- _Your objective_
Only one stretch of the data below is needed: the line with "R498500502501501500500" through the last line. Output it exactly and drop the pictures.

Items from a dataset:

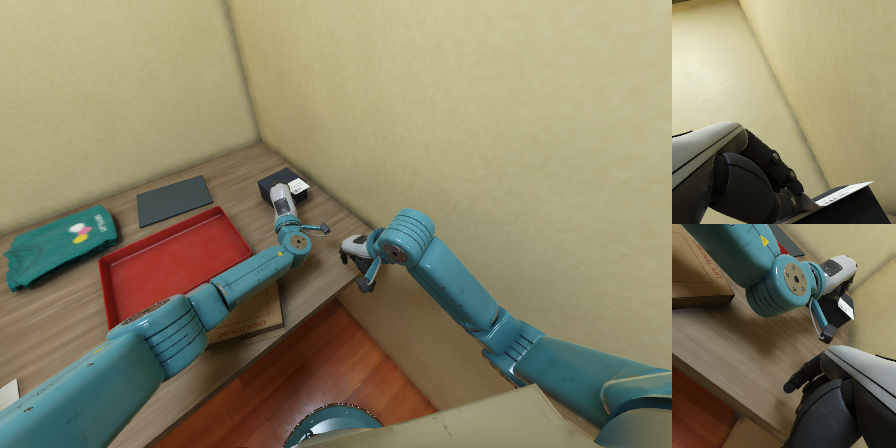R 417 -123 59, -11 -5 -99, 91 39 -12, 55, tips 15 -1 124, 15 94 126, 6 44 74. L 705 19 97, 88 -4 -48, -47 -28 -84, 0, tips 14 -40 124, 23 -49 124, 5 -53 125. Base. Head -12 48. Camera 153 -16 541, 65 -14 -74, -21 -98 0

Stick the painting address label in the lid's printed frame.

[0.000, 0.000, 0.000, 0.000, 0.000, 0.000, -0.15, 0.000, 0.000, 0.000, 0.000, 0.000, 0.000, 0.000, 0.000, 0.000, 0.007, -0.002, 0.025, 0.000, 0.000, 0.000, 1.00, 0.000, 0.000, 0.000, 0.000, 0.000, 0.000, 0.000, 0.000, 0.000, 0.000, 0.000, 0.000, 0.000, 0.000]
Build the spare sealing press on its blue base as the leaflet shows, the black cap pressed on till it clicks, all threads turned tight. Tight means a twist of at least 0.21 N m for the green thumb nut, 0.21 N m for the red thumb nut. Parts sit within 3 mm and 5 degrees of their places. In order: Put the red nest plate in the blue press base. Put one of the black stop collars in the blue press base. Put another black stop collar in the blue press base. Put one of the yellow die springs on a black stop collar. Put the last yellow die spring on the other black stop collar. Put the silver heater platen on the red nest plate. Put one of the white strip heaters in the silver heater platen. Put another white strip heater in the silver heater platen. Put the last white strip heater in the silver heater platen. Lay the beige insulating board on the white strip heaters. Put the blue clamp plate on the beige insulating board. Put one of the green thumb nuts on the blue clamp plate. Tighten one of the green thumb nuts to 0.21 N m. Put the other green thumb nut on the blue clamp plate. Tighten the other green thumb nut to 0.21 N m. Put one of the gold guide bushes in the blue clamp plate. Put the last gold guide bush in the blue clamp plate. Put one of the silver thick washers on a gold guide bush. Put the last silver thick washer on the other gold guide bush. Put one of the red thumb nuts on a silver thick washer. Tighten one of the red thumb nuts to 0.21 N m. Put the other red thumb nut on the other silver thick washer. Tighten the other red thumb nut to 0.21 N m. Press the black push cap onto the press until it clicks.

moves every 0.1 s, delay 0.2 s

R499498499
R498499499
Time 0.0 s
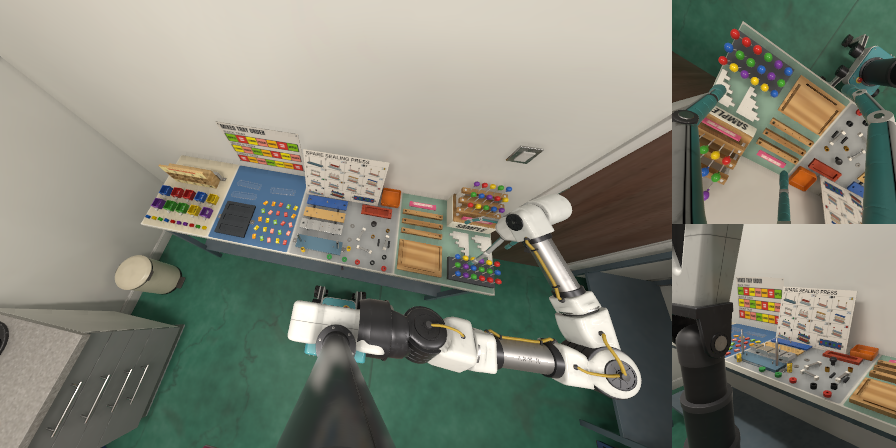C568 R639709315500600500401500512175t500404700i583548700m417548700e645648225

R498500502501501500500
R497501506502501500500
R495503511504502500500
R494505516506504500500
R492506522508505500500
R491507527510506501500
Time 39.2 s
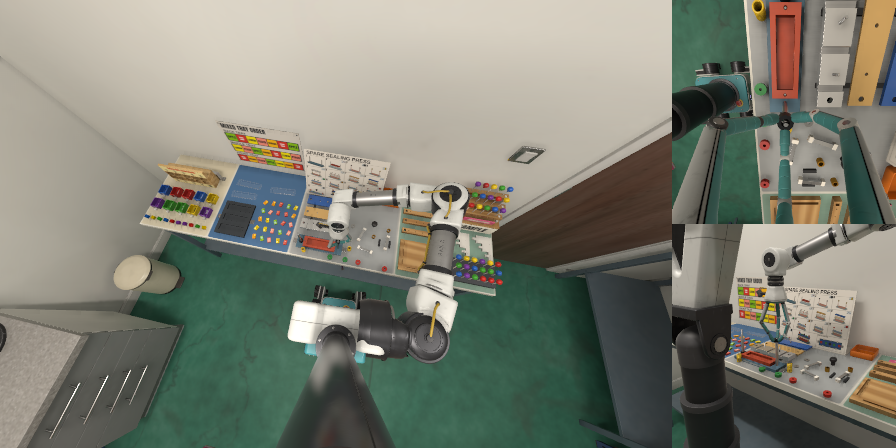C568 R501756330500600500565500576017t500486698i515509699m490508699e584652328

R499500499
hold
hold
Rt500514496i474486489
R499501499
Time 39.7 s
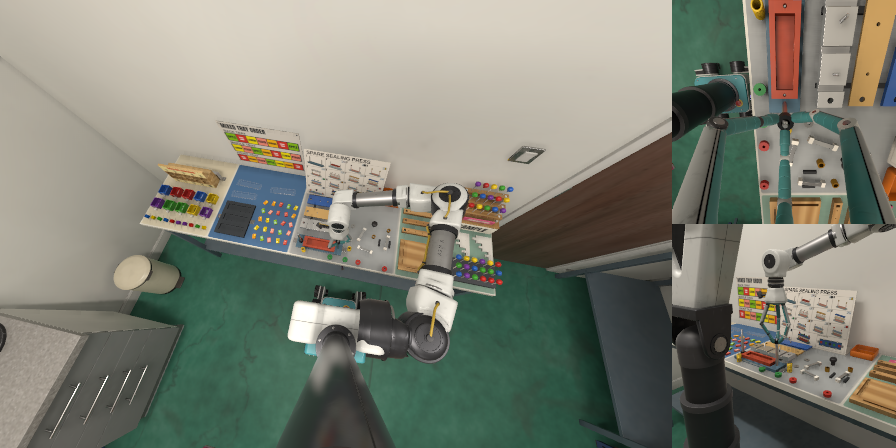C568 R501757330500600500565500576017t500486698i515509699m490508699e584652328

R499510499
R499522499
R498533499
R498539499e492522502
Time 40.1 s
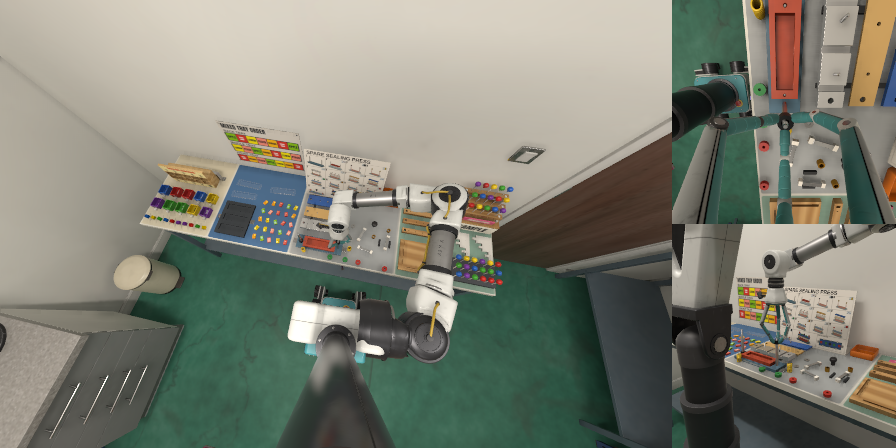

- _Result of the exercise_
R498500502501501500500
R497501506502501500500
R495503511504502500500
R494505516506504500500
R492506522508505500500
R491507527510506501500
Time 39.2 s
C568 R501756330500600500565500576017t500486698i515509699m490508699e584652328

R499500499
hold
hold
Rt500514496i474486489
R499501499
Time 39.7 s
C568 R501757330500600500565500576017t500486698i515509699m490508699e584652328

R499510499
R499522499
R498533499
R498539499e492522502
Time 40.1 s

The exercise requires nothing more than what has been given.